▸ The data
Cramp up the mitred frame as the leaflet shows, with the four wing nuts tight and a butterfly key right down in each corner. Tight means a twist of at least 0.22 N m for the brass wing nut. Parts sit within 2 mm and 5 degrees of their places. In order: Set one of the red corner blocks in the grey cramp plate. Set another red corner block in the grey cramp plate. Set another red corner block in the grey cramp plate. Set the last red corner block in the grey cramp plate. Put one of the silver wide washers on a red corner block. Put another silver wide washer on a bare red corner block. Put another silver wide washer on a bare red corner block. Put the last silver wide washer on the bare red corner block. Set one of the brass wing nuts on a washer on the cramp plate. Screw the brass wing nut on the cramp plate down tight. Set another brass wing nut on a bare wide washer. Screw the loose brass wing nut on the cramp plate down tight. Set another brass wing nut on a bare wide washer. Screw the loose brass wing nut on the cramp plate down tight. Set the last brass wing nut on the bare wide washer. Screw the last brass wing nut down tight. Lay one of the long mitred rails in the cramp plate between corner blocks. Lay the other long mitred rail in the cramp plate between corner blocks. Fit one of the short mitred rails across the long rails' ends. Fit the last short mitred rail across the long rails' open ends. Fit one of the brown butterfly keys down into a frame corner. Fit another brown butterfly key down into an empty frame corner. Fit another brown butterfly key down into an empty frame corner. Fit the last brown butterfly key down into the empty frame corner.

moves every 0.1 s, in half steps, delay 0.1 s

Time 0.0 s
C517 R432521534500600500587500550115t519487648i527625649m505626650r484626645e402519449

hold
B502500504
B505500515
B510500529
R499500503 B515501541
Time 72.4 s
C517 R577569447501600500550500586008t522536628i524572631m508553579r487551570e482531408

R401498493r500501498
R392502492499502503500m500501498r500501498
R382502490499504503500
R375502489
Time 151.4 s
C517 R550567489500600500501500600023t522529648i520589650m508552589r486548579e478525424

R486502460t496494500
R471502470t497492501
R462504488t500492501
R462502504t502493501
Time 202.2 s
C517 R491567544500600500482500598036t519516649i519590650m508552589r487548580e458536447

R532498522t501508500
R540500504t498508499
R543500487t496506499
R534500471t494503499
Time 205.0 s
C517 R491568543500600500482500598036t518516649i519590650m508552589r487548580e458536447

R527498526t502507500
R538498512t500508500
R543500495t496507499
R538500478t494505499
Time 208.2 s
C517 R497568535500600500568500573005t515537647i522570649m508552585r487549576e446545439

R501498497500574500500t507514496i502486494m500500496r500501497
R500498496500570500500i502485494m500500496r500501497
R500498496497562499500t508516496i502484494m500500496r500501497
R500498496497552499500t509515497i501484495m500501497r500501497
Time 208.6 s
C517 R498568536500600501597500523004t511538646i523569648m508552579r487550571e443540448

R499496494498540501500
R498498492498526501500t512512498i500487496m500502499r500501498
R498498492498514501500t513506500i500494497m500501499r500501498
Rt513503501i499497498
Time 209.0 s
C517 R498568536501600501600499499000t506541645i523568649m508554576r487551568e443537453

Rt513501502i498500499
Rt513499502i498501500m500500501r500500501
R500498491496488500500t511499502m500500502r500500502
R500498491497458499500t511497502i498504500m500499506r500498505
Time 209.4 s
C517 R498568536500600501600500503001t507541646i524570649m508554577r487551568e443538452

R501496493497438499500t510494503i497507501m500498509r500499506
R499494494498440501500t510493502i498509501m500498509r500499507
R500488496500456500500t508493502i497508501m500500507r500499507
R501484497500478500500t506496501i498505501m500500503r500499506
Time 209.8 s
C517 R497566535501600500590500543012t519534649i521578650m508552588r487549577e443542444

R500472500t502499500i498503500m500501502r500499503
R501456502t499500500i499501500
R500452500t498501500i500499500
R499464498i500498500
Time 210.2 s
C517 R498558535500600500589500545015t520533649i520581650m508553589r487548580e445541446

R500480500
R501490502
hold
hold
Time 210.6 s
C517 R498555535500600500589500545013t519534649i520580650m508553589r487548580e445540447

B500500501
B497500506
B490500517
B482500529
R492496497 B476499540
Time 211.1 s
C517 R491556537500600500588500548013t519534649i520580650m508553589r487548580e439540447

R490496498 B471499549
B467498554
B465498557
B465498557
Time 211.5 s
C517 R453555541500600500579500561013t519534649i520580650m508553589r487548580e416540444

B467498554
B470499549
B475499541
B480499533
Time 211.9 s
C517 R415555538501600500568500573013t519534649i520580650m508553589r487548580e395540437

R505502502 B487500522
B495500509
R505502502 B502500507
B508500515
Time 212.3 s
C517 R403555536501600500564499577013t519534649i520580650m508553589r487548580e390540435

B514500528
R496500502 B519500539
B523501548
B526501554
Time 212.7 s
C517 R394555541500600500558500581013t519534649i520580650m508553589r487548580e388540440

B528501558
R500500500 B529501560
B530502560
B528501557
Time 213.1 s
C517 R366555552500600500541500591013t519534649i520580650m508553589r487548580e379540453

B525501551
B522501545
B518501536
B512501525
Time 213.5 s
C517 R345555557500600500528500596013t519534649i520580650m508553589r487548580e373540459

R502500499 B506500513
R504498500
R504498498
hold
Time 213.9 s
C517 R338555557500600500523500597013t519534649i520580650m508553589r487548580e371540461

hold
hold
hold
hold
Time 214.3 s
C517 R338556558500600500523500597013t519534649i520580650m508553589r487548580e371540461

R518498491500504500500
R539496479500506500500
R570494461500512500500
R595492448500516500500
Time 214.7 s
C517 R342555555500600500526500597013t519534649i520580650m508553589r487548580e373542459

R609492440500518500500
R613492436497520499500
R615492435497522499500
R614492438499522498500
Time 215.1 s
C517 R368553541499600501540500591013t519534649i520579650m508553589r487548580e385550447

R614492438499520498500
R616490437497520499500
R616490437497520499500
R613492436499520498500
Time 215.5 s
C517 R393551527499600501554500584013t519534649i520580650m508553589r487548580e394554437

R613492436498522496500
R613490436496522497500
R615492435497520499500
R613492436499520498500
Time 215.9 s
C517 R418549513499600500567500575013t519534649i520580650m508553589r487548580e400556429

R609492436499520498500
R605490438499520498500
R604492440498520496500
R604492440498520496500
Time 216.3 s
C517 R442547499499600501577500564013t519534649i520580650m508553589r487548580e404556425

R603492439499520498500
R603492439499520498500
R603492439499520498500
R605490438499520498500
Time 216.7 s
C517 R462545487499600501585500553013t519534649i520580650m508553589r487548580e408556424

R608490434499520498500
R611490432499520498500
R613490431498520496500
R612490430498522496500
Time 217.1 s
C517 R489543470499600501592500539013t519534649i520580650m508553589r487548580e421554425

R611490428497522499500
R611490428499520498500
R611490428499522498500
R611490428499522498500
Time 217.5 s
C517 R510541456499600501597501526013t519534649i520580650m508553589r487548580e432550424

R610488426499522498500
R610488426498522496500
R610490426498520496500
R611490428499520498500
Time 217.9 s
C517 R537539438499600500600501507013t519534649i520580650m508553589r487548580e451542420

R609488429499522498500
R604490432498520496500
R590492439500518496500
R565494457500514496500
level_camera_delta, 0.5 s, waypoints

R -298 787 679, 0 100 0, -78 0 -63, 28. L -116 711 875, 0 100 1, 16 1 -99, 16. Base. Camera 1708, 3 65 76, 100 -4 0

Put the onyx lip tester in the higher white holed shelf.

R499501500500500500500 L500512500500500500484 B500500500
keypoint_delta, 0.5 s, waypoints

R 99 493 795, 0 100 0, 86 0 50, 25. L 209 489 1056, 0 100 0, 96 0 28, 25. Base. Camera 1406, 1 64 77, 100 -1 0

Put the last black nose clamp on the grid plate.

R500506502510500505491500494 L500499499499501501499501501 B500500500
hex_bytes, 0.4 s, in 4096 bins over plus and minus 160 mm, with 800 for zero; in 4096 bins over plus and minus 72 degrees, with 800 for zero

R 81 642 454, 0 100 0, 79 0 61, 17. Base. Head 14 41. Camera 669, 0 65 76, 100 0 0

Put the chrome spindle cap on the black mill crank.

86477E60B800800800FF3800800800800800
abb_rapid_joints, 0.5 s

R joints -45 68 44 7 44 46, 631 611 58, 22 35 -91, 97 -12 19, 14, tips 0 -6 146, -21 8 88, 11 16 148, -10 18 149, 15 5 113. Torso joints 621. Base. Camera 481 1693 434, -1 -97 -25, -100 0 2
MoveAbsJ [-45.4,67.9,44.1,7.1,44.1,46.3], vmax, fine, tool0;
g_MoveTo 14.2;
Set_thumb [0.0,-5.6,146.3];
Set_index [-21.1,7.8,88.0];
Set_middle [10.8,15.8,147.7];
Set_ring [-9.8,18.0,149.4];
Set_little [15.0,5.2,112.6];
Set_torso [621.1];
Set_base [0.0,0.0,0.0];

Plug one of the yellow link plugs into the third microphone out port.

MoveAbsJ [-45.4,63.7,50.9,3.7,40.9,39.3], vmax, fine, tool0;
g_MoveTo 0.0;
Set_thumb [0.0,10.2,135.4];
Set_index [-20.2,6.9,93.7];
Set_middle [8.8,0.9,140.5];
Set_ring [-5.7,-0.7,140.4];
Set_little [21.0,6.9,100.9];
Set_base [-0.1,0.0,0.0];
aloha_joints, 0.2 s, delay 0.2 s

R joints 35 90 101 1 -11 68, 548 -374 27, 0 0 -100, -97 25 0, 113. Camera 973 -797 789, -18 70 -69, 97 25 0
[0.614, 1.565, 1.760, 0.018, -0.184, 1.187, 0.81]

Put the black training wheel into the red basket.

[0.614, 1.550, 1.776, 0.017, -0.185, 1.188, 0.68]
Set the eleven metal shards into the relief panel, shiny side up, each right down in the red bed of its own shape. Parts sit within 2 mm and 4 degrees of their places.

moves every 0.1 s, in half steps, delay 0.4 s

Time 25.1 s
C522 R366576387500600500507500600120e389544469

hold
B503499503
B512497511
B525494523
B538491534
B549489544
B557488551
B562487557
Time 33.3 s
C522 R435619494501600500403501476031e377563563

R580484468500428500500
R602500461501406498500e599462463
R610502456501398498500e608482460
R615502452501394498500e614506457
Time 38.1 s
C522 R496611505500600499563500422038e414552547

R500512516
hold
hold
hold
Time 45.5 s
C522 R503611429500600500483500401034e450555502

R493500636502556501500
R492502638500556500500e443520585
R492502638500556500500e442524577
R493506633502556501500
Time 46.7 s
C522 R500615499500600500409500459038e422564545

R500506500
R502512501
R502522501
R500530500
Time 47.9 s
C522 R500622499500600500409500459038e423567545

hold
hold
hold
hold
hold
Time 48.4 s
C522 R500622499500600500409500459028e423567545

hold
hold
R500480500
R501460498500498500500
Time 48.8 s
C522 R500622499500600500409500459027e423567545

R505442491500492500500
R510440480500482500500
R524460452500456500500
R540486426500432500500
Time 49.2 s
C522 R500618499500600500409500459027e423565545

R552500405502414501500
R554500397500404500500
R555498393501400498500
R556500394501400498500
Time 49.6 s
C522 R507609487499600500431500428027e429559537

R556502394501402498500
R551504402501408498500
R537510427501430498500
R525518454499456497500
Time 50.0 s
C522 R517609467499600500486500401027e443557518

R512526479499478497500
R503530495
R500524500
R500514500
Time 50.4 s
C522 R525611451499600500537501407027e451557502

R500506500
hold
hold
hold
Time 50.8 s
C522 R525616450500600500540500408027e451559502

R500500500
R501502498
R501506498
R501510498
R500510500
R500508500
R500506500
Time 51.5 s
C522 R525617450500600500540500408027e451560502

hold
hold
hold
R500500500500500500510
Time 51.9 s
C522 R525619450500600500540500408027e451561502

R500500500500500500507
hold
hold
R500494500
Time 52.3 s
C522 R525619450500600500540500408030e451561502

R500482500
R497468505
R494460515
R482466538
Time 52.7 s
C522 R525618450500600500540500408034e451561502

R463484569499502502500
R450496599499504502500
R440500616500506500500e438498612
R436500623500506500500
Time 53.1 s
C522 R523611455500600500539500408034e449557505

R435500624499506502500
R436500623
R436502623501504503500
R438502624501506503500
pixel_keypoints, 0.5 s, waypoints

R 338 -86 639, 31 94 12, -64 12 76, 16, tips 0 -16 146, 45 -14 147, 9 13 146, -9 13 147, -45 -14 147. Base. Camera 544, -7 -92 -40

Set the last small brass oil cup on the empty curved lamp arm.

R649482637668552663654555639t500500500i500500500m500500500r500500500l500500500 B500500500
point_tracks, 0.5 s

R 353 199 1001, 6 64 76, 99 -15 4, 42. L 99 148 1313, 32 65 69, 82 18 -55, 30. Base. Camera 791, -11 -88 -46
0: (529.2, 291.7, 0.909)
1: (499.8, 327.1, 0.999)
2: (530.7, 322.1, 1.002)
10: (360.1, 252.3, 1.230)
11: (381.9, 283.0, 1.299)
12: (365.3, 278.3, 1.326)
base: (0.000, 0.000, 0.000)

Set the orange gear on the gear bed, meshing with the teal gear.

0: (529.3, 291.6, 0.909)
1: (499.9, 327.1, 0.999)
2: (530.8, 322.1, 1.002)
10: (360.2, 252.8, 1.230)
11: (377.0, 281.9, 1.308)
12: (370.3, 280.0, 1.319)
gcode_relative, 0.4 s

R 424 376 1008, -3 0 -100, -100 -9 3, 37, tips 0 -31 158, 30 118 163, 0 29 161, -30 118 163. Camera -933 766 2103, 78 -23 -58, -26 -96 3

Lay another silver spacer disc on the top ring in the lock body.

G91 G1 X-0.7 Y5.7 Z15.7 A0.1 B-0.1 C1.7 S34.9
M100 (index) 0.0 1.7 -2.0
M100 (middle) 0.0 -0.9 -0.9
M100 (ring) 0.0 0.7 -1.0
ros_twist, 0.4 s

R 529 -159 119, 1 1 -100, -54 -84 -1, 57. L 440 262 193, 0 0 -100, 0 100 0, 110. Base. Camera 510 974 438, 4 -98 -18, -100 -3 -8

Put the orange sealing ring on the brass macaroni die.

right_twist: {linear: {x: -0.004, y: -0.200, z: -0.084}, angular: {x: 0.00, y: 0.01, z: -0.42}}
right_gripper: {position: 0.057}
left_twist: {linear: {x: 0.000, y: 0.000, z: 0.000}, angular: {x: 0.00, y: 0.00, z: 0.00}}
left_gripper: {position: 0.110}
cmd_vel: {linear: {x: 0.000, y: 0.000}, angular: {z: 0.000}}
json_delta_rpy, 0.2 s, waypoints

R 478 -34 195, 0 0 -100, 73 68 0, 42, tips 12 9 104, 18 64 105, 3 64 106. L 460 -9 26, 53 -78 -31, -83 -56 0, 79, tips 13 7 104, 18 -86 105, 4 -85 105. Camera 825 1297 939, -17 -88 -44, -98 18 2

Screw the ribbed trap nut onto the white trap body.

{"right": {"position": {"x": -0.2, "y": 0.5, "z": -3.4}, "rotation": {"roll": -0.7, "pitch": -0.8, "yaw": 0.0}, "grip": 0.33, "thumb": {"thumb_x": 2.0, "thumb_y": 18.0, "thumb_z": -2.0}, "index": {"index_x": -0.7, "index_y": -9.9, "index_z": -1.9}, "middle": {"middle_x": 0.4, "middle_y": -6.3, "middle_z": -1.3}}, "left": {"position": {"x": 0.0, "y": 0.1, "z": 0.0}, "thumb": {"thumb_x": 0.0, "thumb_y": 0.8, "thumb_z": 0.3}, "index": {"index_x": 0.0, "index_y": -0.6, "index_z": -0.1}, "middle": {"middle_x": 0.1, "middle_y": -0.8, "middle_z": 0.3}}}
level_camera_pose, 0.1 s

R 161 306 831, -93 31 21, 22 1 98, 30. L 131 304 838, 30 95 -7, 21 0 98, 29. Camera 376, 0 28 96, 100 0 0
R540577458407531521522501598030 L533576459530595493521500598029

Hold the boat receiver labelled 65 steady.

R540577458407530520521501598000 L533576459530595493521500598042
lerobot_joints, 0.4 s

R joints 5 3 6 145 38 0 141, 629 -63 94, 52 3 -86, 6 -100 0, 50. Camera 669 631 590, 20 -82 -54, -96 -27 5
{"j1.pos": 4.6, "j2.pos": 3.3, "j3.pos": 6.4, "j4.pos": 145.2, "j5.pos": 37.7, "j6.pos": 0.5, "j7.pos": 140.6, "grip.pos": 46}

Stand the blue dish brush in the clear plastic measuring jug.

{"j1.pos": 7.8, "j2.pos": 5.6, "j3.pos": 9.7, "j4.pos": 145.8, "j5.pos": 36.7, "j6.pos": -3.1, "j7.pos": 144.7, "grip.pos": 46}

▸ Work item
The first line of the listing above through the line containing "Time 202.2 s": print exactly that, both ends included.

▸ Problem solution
Cramp up the mitred frame as the leaflet shows, with the four wing nuts tight and a butterfly key right down in each corner. Tight means a twist of at least 0.22 N m for the brass wing nut. Parts sit within 2 mm and 5 degrees of their places. In order: Set one of the red corner blocks in the grey cramp plate. Set another red corner block in the grey cramp plate. Set another red corner block in the grey cramp plate. Set the last red corner block in the grey cramp plate. Put one of the silver wide washers on a red corner block. Put another silver wide washer on a bare red corner block. Put another silver wide washer on a bare red corner block. Put the last silver wide washer on the bare red corner block. Set one of the brass wing nuts on a washer on the cramp plate. Screw the brass wing nut on the cramp plate down tight. Set another brass wing nut on a bare wide washer. Screw the loose brass wing nut on the cramp plate down tight. Set another brass wing nut on a bare wide washer. Screw the loose brass wing nut on the cramp plate down tight. Set the last brass wing nut on the bare wide washer. Screw the last brass wing nut down tight. Lay one of the long mitred rails in the cramp plate between corner blocks. Lay the other long mitred rail in the cramp plate between corner blocks. Fit one of the short mitred rails across the long rails' ends. Fit the last short mitred rail across the long rails' open ends. Fit one of the brown butterfly keys down into a frame corner. Fit another brown butterfly key down into an empty frame corner. Fit another brown butterfly key down into an empty frame corner. Fit the last brown butterfly key down into the empty frame corner.

moves every 0.1 s, in half steps, delay 0.1 s

Time 0.0 s
C517 R432521534500600500587500550115t519487648i527625649m505626650r484626645e402519449

hold
B502500504
B505500515
B510500529
R499500503 B515501541
Time 72.4 s
C517 R577569447501600500550500586008t522536628i524572631m508553579r487551570e482531408

R401498493r500501498
R392502492499502503500m500501498r500501498
R382502490499504503500
R375502489
Time 151.4 s
C517 R550567489500600500501500600023t522529648i520589650m508552589r486548579e478525424

R486502460t496494500
R471502470t497492501
R462504488t500492501
R462502504t502493501
Time 202.2 s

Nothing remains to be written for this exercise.